For gas turbine engine applications where the rotational speed Np
of the low pressure or power turbine spool is maintained constant
(e.g. turbo shafts), a controller usually maintains the Np
rotational speed constant through a modulation of the fuel flow and
as such reacts to any changes in Np rotational speed due to a
change in the load applied to the power turbine.
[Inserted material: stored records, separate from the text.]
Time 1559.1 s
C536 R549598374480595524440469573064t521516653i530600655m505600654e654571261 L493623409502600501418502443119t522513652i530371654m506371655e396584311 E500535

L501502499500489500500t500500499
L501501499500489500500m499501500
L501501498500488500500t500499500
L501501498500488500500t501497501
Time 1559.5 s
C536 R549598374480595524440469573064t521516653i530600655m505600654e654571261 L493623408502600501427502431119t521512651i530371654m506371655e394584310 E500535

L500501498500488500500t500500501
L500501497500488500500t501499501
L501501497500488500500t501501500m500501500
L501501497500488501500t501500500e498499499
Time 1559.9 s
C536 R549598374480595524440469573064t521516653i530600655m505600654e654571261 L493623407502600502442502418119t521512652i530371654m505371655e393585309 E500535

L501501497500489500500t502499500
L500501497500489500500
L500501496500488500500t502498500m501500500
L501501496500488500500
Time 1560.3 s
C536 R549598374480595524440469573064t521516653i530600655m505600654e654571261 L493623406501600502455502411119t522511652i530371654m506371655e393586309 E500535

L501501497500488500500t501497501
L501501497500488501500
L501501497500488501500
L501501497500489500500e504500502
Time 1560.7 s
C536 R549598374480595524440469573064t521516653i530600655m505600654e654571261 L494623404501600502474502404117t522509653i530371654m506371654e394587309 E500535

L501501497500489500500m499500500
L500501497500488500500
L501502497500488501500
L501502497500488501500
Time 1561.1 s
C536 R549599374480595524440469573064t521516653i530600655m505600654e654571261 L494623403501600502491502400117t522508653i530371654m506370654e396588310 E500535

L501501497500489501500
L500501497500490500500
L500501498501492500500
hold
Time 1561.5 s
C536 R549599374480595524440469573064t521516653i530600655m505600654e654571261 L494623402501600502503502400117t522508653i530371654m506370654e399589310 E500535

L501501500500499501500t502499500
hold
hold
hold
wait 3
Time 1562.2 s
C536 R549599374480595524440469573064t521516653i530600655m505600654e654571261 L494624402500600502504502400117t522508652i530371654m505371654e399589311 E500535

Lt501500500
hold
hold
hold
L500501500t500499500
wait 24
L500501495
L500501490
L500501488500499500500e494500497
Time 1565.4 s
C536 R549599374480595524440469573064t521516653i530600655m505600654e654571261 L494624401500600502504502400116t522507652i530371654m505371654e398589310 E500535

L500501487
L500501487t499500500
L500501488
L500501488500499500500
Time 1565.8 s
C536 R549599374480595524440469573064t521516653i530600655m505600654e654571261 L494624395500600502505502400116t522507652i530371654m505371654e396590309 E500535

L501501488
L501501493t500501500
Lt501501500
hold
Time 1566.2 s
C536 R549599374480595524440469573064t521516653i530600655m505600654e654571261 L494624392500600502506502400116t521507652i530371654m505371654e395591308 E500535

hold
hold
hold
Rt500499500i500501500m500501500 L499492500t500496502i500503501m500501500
For gas turbine
engine application where the rotational speed Np of the low
pressure or power turbine spool is changing with thrust demand
(e.g. turbofans), the Np rotational speed is controlled at the
commanded reference speed through a modulation of fuel flow.
[0004] However, improvements are desirable.
SUMMARY
[0005] In one aspect, there is provided a method of controlling a
speed of a gas turbine engine throughout a power demand variation
thereon, the gas turbine engine including a high pressure spool and
a low pressure spool rotating independently from one another, the
method comprising maintaining a temperature-corrected value of a
rotational speed of the high pressure spool at least substantially
constant, the temperature-corrected value being determined based on
the rotational speed of the high pressure spool and an air
temperature measured outside of the gas turbine engine.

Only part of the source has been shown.